The code is defined in the namespace “dla”, so we insert this into our class object path after loading the script so we don’t have to suffix all the names with “_dla_” in the following exposition. This means we can simply enter the name “init” of the initialization function instead of “init_dla_”, as shown here, to see its definition.
init=: 3 : 0 D=: y NB. D-dimensions RNI=: D dimnbr 1 NB. Relative neighbor indexes: 1 cell around center. neigh2=: [ -.~ [: ~. [: ,/ RNI +"1/~ ] NB. Empty neighbors of these PTS=: ,:y$0 NB. Start point list w/Origin. NB.EG init 2 NB. Initialize 2-dimensional space. )
We see that running init with an argument of “2” initializes a two-dimensional list of points, starting at the origin, in the global PTS.
init 2 0 0 $PTS 1 2
Next we’ll look at the cover function created during the development of the code to aggregate points to the list according to a random walk. This cover function returns a lot of timing information as this is an important consideration in the development of this code. The original version of this process used a fixed-size Boolean matrix to represent the aggregation. This had the advantage of simplicity and is easy to handle in non-J languages as well as in J.
However, this data structure introduces hard limits at the outset to how large our result can be. On the other hand, a fixed matrix helps the run-time efficiency as it also limits how far from the central aggregate we can release a random point and the distance from a possible “sticking” point is the primary determinant of how long it will take a particle to add the structure.
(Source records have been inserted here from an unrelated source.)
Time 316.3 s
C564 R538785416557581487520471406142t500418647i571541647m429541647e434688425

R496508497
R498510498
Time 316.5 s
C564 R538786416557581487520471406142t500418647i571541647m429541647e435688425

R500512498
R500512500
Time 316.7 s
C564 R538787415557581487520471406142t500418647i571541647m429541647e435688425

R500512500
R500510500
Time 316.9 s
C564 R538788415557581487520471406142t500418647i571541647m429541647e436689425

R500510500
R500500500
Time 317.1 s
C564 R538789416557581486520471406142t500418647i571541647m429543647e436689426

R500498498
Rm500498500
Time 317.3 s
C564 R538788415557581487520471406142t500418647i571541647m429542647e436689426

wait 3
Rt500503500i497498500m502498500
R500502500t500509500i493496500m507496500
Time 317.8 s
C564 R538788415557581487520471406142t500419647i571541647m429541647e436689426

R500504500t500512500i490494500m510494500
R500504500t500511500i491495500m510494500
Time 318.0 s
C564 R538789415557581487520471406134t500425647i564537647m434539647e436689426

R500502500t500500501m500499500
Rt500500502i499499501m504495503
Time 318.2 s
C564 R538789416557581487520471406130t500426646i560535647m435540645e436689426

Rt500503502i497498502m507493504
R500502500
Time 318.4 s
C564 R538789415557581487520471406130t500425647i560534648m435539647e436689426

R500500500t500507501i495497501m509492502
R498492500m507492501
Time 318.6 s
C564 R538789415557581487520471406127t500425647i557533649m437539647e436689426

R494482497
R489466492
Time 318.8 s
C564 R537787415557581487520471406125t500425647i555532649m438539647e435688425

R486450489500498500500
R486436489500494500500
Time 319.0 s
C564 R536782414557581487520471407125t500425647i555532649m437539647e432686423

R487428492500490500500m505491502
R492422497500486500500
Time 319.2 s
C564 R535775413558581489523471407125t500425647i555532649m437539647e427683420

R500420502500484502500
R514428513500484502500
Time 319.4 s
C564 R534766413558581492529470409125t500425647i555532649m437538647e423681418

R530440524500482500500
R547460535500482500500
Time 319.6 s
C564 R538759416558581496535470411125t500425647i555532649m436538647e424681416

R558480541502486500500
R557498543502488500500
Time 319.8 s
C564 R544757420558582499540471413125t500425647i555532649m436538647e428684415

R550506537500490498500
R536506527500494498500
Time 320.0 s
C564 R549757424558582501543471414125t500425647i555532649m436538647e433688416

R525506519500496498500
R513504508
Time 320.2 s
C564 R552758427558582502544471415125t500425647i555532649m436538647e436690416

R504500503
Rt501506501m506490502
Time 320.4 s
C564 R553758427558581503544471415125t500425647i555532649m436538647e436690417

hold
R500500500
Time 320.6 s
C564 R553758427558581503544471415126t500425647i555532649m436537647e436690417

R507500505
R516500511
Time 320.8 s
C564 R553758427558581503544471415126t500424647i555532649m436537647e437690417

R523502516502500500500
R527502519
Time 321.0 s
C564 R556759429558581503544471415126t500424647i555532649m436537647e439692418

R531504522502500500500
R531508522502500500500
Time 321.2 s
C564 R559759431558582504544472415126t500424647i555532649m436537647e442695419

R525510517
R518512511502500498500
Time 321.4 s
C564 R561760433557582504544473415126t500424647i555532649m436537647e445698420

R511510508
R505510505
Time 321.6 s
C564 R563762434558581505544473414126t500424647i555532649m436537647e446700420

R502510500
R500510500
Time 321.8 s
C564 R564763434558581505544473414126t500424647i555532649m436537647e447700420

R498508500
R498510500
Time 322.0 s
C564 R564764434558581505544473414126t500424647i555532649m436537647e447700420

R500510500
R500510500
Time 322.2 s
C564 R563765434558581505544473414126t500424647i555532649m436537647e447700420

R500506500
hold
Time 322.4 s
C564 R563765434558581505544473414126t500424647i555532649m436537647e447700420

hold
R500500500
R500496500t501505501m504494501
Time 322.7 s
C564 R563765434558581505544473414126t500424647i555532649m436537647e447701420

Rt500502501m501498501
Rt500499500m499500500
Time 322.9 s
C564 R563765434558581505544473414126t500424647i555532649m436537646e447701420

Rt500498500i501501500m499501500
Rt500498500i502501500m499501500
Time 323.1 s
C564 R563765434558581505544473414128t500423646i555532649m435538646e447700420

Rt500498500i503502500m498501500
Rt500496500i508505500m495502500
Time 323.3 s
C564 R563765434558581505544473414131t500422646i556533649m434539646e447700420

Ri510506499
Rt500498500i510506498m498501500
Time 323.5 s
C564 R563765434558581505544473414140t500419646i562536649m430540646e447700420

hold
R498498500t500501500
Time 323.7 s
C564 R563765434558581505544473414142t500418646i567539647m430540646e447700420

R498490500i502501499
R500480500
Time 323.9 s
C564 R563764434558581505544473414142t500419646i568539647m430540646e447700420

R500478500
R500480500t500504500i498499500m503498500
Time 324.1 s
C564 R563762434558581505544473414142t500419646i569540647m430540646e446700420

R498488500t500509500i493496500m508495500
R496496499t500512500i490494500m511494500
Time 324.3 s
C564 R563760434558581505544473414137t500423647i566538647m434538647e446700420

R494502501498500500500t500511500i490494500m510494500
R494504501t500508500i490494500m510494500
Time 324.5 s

By changing the data structure to represent the points explicitly, we allow more than two dimensions but we also open the release space to be infinitely large. So, we need a way to limit the release space to be near the existing cluster. We’ve worked out a way to do this by building a perimeter around the existing cluster which we’ll illustrate shortly. First, we’ll continue the logical progression of our code exposition by looking at the next verb we’d run in the sequence.
do1=: 3 : 'tm,(#PTS),(sv-~#PTS),(tm%~sv-~#PTS),(usus nn),(#nn)%~nn+/ . =>./nn [ tm=. 6!:2 ''nn=. growMany y''[sv=. #PTS'
This rather long line buries the core work done by the growMany verb in a mess of statistics about the run-time performance. It’s easier to show before we explain, so we’ll do so now by giving an example of running this cover function.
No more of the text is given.